With the performance test data, you can decide whether the interference is significant. A 20 to 30 percent drop in throughput resulting from the interference may be acceptable for some applications, but it may be unacceptable for an active wireless network. Also, some applications, such as wireless IP phones, are fairly sensitive to retransmissions caused by interference and may fail to operate adequately even with slight drops in throughput due to the interference.
Keep in mind that an interfering source must be operating for it to impact network performance. You may find that a MWO totally pollutes the spectrum and causes a substantial drop in performance in the general facility of the MWO, but that may be acceptable if the MWO is only used once or twice a week or there aren’t any “critical” wireless users within 30 feet or so of the MWO.
For tips on resolving RF interference that you might find, refer to my previous tutorial on minimizing RF interference issues.
The following sections include spectrum images (2.4 GHz to 2.5 GHz) corresponding to various types of RF interference and describes resulting impacts on the performance of a 2.4 GHz (802.11g) wireless network.
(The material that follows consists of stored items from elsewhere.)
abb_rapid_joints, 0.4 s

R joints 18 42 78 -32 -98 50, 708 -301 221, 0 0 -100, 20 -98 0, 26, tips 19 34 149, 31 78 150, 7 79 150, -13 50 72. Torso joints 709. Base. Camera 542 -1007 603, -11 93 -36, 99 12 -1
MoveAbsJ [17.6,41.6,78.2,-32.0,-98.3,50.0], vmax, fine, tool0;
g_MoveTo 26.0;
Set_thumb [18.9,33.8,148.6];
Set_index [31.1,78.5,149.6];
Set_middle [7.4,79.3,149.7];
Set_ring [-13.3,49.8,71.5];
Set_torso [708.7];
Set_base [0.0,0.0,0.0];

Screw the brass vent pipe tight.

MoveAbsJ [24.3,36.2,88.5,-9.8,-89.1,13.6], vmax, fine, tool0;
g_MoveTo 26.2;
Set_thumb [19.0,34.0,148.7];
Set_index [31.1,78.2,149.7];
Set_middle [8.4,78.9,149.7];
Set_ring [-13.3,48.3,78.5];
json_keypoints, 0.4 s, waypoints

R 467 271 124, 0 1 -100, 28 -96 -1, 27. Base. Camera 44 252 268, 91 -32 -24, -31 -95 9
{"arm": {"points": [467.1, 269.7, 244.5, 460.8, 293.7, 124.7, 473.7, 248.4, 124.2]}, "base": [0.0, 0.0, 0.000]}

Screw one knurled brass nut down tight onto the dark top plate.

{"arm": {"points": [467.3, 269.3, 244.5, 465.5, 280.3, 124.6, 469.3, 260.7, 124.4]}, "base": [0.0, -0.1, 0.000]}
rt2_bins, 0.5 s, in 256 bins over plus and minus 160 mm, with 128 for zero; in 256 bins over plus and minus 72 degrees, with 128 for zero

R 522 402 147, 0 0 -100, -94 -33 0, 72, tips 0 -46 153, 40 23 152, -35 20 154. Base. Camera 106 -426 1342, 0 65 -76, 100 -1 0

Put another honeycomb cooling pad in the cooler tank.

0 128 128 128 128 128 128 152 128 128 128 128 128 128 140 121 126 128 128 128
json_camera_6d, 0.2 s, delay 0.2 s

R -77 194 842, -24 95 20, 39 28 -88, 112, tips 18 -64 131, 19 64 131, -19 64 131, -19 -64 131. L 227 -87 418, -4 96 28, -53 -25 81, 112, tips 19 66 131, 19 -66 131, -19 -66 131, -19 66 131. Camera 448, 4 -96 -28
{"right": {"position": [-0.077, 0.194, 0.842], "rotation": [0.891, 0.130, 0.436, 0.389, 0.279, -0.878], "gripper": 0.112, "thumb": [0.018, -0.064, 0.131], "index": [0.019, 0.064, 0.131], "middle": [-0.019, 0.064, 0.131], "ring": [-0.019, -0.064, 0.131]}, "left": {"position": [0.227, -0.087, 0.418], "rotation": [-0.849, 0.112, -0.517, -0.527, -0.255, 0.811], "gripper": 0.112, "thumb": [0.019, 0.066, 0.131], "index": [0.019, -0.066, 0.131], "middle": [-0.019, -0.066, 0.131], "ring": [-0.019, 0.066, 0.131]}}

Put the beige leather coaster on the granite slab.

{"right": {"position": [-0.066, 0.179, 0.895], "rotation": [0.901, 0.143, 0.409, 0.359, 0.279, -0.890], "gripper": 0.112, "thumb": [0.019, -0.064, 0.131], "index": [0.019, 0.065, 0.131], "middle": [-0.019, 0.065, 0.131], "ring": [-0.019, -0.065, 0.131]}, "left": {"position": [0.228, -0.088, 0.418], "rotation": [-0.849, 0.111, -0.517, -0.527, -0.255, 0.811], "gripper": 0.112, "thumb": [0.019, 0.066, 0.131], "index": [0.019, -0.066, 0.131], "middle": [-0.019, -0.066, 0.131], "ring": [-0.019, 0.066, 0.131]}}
All spectrum images were recorded in quasi-peak mode with all wireless networks and other sources of RF interference in the area turned off. In each of the cases, the 5.0 GHz to 6.0 GHz band was found to be relatively quiet. Throughput testing was done in areas where signal coverage of the wireless network (tuned to channel 1) was very good with SNR of 30 dB or higher.
This spectrum image was recorded with a MWO operating ten feet away. With signal amplitude consistently ranging from -60 dBm to -40 dBm across the majority of the band, this particular MWO (1,200 watt, Sharp R-320HQ) produces substantial RF interference to 2.4 GHz wireless networks. The performance degradation depends on the distance from the MWO, but at ten feet, this MWO causes 30 percent lower throughput than normal. At two to three feet, the throughput drop is 90 percent.
This spectrum image was recorded two feet from a 2.4 GHz cordless phone while conducting a telephone call. The interfering signals from this cordless phone (AT&T) are high amplitude spikes occurring over large portions of the band, which produces moderate interference to 2.4 GHz wireless networks. This phone causes 10 percent lower throughput than normal in the immediate area when the phone is in operation.
This spectrum image was recorded with a Bluetooth headset operating two feet away and interfacing with a Blackberry Bold while conducting a telephone call. The interfering signals are high amplitude spikes occurring over the majority of the band (characteristic of FHSS modulation), which produces significant interference to 2.4 GHz wireless networks. This configuration causes 20 percent lower throughput than normal in the immediate area where the phone is in operation. There is no significant interference when the Bluetooth headset is not placing a call with the Blackberry phone, even though the headset and phone are actively paired via Bluetooth.
Keep in mind that the examples shown above are based on specific devices, and other models may offer differing results. As a result, be certain to test your actual network environment to provide the most accurate basis for assessing impacts of RF interference on your wireless network.